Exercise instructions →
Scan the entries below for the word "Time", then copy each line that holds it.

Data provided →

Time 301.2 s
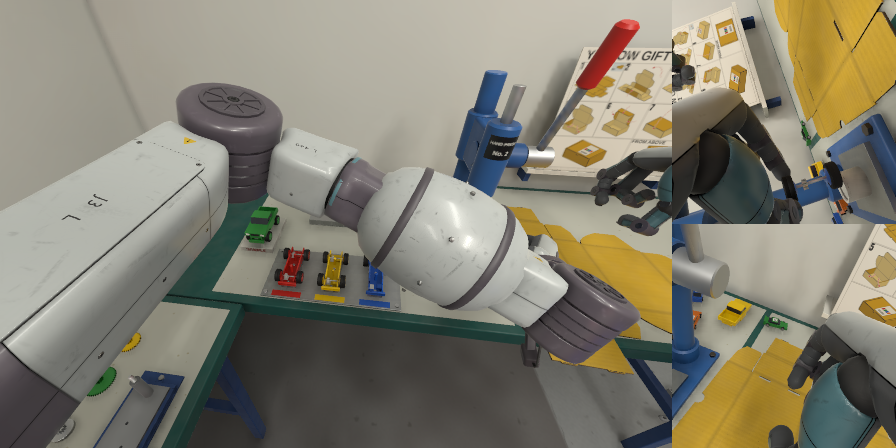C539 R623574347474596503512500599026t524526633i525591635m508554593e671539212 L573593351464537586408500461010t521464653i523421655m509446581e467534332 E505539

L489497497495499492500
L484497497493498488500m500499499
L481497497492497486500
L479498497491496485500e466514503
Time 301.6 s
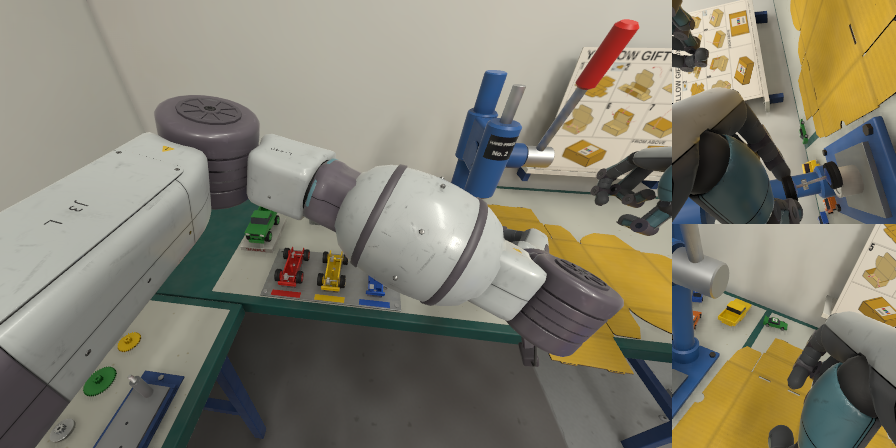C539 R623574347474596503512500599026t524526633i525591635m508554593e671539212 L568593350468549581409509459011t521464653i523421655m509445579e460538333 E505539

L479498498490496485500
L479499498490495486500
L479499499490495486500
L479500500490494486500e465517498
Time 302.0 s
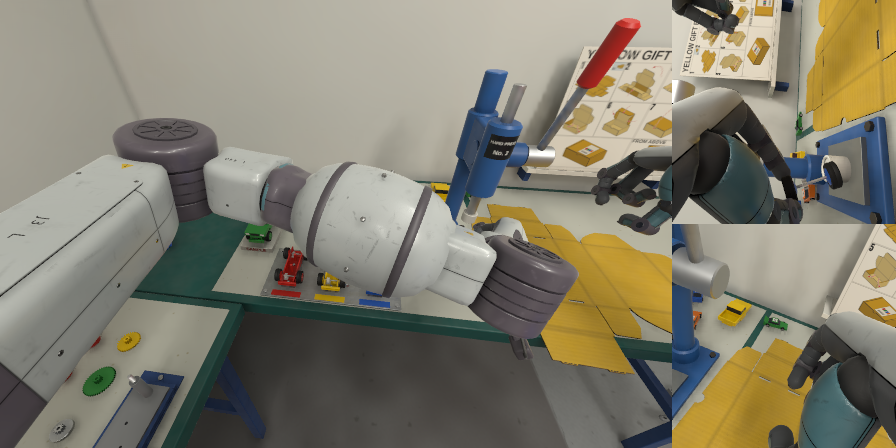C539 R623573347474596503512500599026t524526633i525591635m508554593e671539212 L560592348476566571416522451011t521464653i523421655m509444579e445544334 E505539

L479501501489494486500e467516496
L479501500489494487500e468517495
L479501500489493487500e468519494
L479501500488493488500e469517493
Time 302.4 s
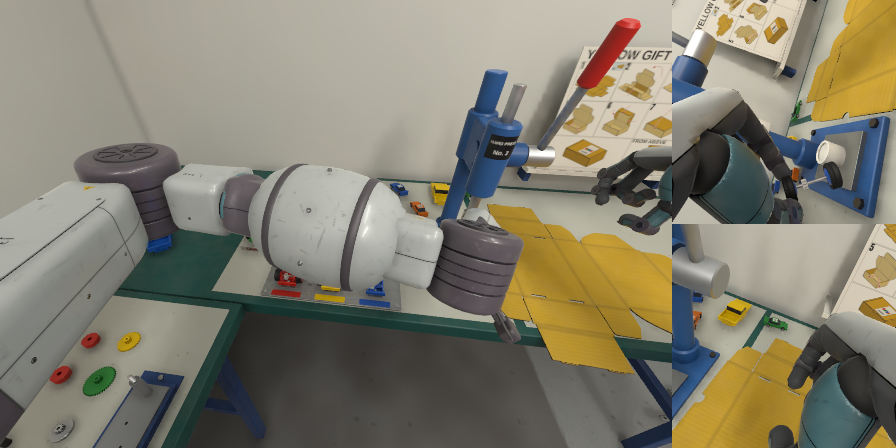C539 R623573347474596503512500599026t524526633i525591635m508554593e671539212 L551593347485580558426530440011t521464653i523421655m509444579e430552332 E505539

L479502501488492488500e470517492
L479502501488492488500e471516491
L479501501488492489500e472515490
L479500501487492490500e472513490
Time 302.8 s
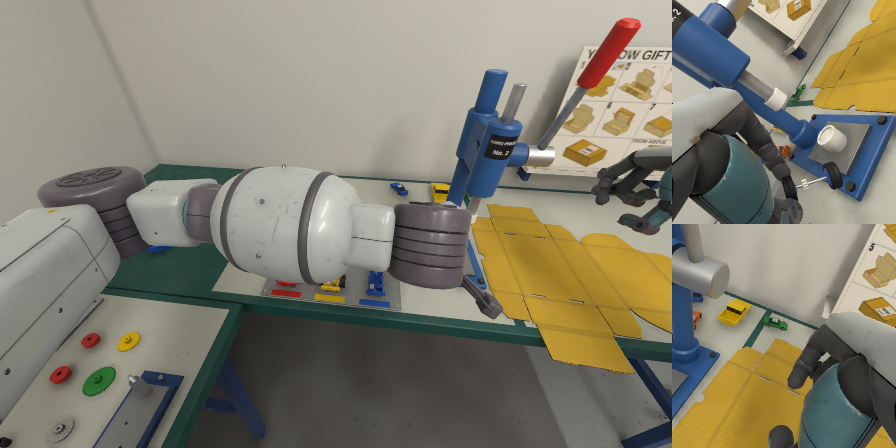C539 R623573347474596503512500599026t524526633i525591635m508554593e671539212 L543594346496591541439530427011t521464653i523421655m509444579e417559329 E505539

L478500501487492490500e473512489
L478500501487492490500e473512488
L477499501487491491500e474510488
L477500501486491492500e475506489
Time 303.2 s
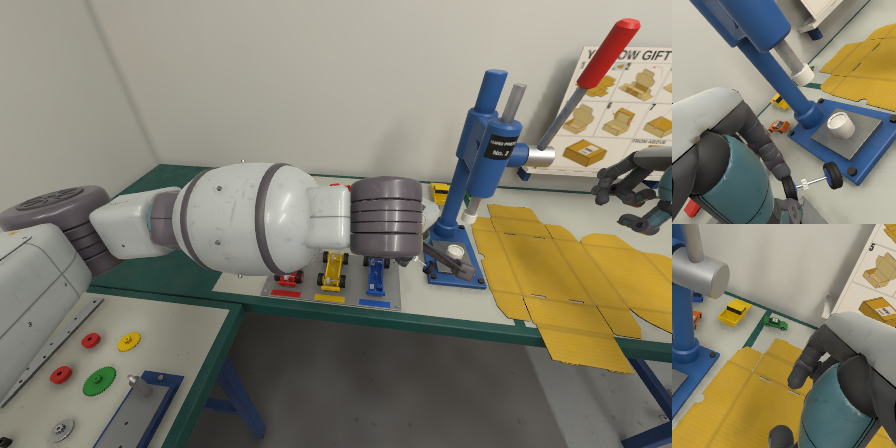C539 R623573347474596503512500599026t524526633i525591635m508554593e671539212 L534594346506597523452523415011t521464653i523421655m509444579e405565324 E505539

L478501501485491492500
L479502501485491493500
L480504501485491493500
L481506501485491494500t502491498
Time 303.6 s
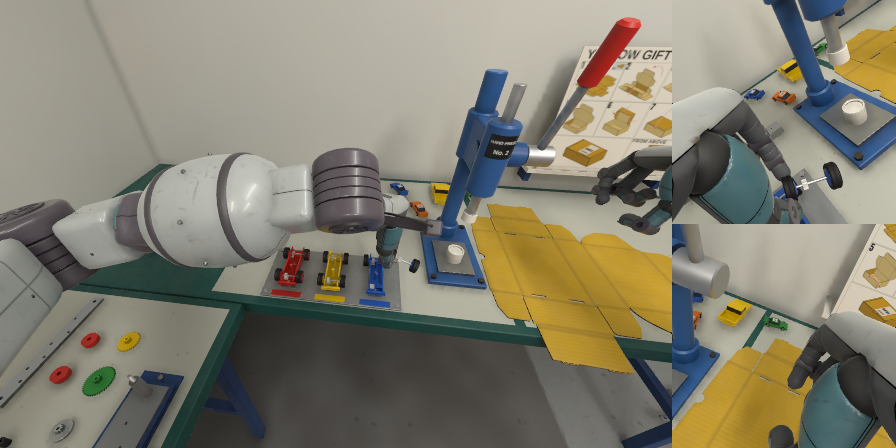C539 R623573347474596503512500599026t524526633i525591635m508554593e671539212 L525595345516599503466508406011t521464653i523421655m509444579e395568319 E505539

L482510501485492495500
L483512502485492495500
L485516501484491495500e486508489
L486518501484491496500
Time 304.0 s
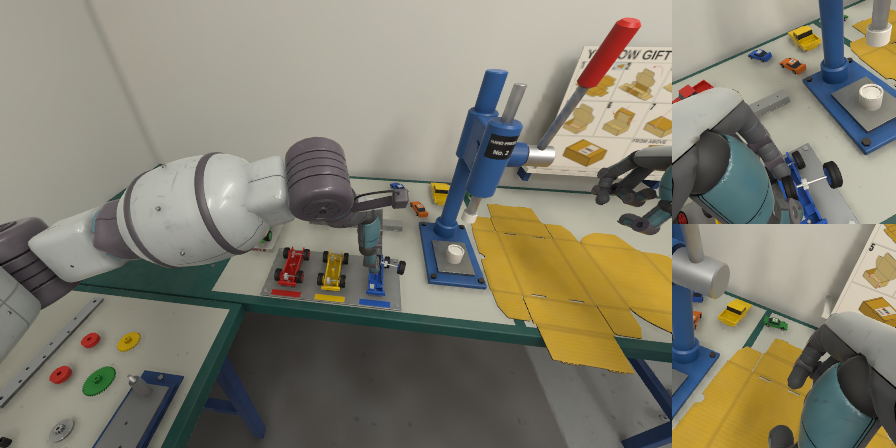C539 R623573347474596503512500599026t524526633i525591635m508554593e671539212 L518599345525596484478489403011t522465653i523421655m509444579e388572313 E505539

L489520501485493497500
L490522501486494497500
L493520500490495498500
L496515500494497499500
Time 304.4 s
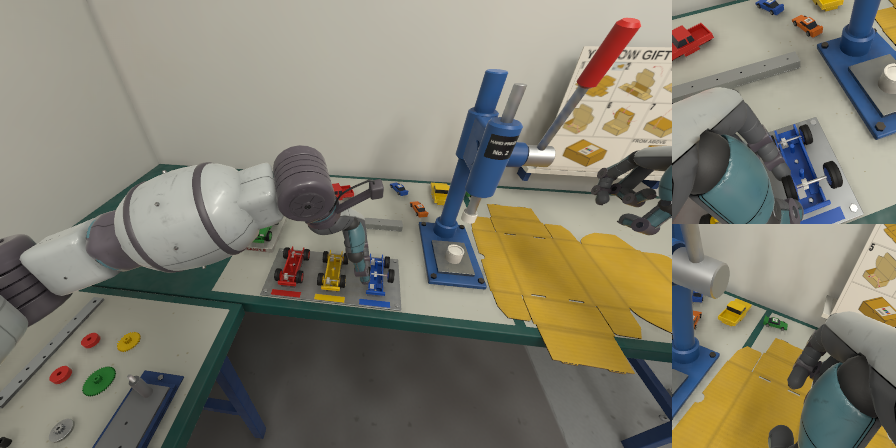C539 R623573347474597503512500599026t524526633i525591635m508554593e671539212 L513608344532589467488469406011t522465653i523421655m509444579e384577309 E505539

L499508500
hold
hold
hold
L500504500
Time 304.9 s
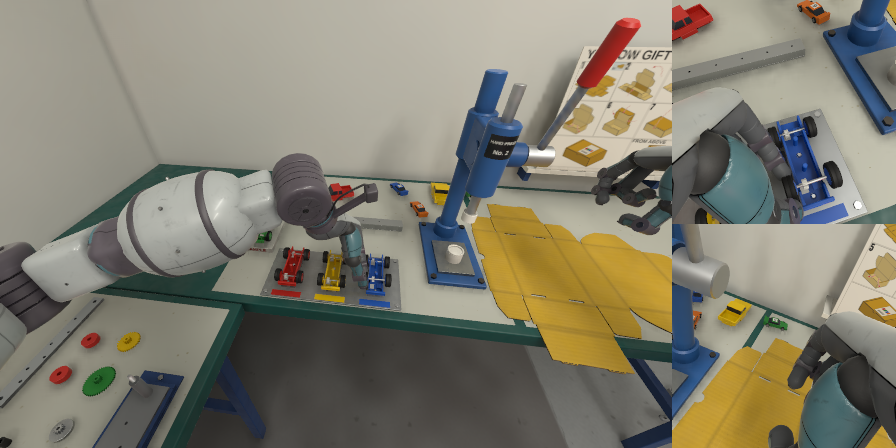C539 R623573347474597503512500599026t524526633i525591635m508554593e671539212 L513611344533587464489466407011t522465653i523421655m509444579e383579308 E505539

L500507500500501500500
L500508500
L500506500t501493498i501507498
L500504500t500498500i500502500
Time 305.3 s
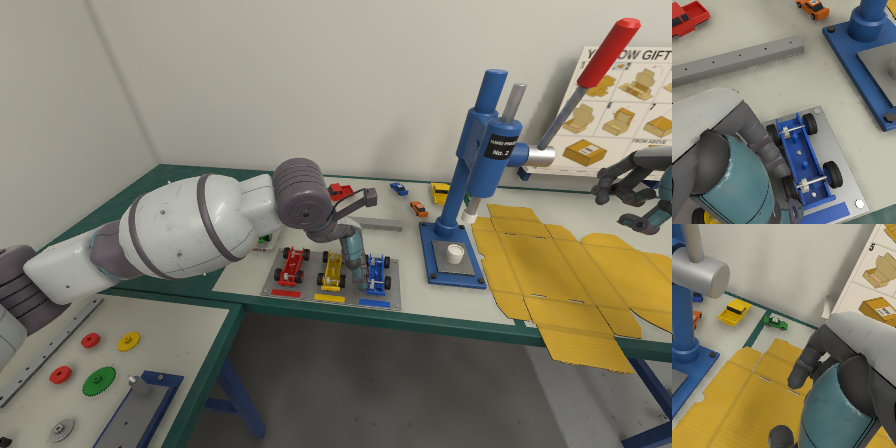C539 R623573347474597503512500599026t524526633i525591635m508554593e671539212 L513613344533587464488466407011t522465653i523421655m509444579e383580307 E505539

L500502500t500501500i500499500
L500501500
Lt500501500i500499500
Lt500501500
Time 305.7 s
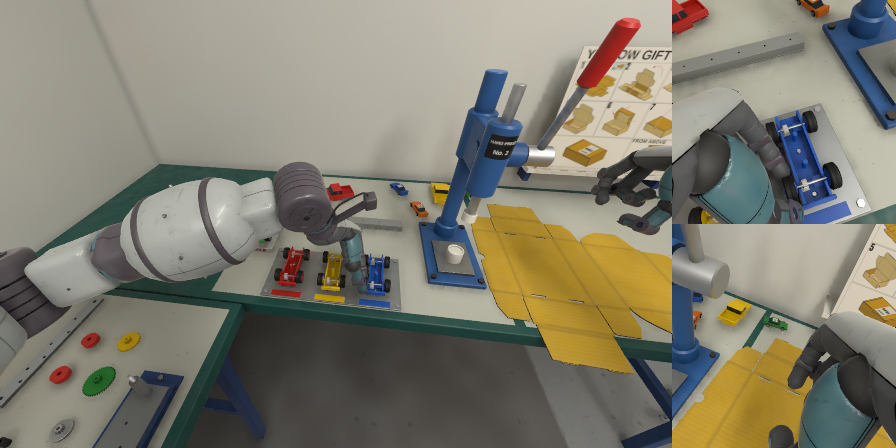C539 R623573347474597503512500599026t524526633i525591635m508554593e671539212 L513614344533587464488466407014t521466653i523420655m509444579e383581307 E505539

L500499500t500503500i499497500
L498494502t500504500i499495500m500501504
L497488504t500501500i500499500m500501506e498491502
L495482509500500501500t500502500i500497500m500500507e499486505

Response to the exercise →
Time 301.2 s
Time 301.6 s
Time 302.0 s
Time 302.4 s
Time 302.8 s
Time 303.2 s
Time 303.6 s
Time 304.0 s
Time 304.4 s
Time 304.9 s
Time 305.3 s
Time 305.7 s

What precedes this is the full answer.